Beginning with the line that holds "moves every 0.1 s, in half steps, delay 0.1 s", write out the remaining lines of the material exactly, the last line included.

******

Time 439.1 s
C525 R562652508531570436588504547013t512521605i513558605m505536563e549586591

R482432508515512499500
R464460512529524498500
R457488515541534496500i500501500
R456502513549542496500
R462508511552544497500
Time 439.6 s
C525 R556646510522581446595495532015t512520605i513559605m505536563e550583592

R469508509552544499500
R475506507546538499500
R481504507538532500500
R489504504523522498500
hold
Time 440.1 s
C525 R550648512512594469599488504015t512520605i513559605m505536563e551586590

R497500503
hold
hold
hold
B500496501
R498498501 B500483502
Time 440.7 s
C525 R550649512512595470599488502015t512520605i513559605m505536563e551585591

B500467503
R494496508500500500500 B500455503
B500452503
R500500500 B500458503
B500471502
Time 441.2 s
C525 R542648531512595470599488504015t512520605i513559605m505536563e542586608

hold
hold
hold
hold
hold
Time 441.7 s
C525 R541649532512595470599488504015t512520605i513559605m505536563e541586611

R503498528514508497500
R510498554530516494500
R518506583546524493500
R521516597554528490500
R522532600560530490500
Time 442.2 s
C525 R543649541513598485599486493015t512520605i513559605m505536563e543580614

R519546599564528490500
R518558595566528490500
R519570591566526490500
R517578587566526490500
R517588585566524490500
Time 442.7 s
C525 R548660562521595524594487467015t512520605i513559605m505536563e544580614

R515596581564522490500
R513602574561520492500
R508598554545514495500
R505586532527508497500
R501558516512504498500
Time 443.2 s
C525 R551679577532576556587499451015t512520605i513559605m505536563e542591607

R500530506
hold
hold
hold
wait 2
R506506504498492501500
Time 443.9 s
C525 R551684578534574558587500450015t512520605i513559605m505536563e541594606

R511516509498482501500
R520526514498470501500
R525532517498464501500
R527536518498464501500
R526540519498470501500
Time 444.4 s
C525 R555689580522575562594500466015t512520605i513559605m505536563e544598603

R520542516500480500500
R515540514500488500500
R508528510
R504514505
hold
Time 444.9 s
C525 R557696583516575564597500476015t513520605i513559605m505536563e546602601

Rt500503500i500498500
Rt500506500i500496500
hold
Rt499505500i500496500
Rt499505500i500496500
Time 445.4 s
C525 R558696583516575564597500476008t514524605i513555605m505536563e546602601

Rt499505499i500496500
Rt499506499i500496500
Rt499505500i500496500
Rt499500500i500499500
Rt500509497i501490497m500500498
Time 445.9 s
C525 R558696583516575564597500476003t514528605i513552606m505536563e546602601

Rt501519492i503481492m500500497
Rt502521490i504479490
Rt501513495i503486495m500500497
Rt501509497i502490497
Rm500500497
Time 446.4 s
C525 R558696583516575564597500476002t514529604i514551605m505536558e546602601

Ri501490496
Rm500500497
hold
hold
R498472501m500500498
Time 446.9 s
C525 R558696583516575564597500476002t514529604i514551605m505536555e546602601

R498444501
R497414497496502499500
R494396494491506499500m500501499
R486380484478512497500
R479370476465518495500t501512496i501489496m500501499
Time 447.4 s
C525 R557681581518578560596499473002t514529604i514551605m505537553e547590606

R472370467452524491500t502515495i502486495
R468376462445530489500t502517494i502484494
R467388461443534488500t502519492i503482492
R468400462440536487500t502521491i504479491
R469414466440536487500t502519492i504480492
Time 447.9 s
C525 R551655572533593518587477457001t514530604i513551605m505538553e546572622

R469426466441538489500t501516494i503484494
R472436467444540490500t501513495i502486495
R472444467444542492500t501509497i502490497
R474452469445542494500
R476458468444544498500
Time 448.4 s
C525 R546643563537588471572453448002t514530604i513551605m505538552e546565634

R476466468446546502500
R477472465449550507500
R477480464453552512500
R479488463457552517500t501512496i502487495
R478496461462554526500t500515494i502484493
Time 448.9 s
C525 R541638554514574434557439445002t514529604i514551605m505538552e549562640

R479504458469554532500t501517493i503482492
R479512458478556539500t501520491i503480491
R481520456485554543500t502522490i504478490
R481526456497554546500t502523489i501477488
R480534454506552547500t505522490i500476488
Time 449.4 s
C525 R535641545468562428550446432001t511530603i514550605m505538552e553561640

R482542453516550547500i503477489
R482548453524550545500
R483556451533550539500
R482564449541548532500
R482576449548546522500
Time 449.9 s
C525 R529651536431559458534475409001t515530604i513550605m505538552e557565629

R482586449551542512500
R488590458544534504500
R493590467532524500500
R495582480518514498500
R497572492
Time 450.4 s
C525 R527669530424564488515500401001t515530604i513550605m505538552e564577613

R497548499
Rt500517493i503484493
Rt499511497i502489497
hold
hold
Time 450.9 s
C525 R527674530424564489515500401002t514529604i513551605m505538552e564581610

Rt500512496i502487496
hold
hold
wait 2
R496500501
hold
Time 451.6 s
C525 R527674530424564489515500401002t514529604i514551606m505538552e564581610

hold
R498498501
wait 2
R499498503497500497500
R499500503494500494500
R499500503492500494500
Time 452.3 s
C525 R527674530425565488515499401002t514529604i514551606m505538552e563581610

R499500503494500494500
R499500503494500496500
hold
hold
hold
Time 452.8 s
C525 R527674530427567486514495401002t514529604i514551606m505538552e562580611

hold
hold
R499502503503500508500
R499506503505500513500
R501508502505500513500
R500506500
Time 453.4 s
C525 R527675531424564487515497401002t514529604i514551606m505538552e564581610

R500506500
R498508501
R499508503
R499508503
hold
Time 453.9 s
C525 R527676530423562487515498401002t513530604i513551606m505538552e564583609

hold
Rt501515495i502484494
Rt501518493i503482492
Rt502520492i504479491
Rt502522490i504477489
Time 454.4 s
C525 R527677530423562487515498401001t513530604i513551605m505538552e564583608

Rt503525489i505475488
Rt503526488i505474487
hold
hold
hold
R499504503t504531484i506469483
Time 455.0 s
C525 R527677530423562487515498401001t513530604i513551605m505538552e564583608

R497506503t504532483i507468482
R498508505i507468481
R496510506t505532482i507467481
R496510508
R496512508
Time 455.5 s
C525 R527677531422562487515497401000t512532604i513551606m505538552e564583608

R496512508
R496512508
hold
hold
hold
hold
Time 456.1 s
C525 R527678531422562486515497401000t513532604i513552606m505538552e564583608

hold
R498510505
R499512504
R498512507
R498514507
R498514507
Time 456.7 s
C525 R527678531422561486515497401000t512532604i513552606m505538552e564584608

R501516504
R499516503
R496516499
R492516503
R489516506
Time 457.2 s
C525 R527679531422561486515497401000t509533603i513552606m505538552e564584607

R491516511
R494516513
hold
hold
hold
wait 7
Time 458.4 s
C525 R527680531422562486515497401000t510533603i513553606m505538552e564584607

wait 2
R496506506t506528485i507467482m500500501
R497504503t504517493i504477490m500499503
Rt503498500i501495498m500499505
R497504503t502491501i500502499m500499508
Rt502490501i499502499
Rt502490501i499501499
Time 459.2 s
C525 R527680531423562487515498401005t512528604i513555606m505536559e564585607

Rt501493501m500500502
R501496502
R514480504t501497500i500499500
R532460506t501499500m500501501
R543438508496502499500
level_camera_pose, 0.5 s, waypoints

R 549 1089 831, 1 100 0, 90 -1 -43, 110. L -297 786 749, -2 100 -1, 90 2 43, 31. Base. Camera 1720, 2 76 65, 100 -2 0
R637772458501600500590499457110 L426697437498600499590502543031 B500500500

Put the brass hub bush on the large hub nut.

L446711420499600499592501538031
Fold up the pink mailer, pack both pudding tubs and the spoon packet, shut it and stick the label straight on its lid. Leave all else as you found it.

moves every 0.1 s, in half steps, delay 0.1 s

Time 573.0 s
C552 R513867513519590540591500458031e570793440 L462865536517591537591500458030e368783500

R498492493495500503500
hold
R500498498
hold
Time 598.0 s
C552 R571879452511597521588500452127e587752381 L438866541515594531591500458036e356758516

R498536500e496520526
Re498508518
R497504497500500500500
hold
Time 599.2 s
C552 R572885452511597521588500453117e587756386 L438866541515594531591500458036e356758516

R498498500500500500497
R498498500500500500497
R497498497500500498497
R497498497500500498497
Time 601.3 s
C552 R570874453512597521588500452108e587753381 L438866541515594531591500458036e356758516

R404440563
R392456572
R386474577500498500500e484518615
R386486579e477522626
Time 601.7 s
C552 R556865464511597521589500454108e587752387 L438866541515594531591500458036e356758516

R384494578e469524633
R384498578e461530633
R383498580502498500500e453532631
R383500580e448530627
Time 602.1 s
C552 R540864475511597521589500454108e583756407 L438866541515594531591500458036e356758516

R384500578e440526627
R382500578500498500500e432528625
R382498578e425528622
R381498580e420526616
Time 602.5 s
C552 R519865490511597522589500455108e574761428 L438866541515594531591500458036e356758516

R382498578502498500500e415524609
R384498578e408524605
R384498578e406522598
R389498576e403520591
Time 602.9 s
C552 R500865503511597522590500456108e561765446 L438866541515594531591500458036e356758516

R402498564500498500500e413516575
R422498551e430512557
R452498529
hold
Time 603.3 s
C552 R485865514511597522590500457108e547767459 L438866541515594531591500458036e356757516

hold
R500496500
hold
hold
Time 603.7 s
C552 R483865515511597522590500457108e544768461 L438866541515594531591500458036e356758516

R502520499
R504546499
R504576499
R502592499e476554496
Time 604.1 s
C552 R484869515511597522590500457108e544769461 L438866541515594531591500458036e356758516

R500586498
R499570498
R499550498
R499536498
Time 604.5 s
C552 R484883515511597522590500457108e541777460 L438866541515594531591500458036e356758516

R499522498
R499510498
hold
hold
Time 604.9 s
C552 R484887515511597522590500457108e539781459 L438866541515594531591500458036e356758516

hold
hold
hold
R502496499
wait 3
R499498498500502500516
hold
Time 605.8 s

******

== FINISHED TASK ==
moves every 0.1 s, in half steps, delay 0.1 s

Time 573.0 s
C552 R513867513519590540591500458031e570793440 L462865536517591537591500458030e368783500

R498492493495500503500
hold
R500498498
hold
Time 598.0 s
C552 R571879452511597521588500452127e587752381 L438866541515594531591500458036e356758516

R498536500e496520526
Re498508518
R497504497500500500500
hold
Time 599.2 s
C552 R572885452511597521588500453117e587756386 L438866541515594531591500458036e356758516

R498498500500500500497
R498498500500500500497
R497498497500500498497
R497498497500500498497
Time 601.3 s
C552 R570874453512597521588500452108e587753381 L438866541515594531591500458036e356758516

R404440563
R392456572
R386474577500498500500e484518615
R386486579e477522626
Time 601.7 s
C552 R556865464511597521589500454108e587752387 L438866541515594531591500458036e356758516

R384494578e469524633
R384498578e461530633
R383498580502498500500e453532631
R383500580e448530627
Time 602.1 s
C552 R540864475511597521589500454108e583756407 L438866541515594531591500458036e356758516

R384500578e440526627
R382500578500498500500e432528625
R382498578e425528622
R381498580e420526616
Time 602.5 s
C552 R519865490511597522589500455108e574761428 L438866541515594531591500458036e356758516

R382498578502498500500e415524609
R384498578e408524605
R384498578e406522598
R389498576e403520591
Time 602.9 s
C552 R500865503511597522590500456108e561765446 L438866541515594531591500458036e356758516

R402498564500498500500e413516575
R422498551e430512557
R452498529
hold
Time 603.3 s
C552 R485865514511597522590500457108e547767459 L438866541515594531591500458036e356757516

hold
R500496500
hold
hold
Time 603.7 s
C552 R483865515511597522590500457108e544768461 L438866541515594531591500458036e356758516

R502520499
R504546499
R504576499
R502592499e476554496
Time 604.1 s
C552 R484869515511597522590500457108e544769461 L438866541515594531591500458036e356758516

R500586498
R499570498
R499550498
R499536498
Time 604.5 s
C552 R484883515511597522590500457108e541777460 L438866541515594531591500458036e356758516

R499522498
R499510498
hold
hold
Time 604.9 s
C552 R484887515511597522590500457108e539781459 L438866541515594531591500458036e356758516

hold
hold
hold
R502496499
wait 3
R499498498500502500516
hold
Time 605.8 s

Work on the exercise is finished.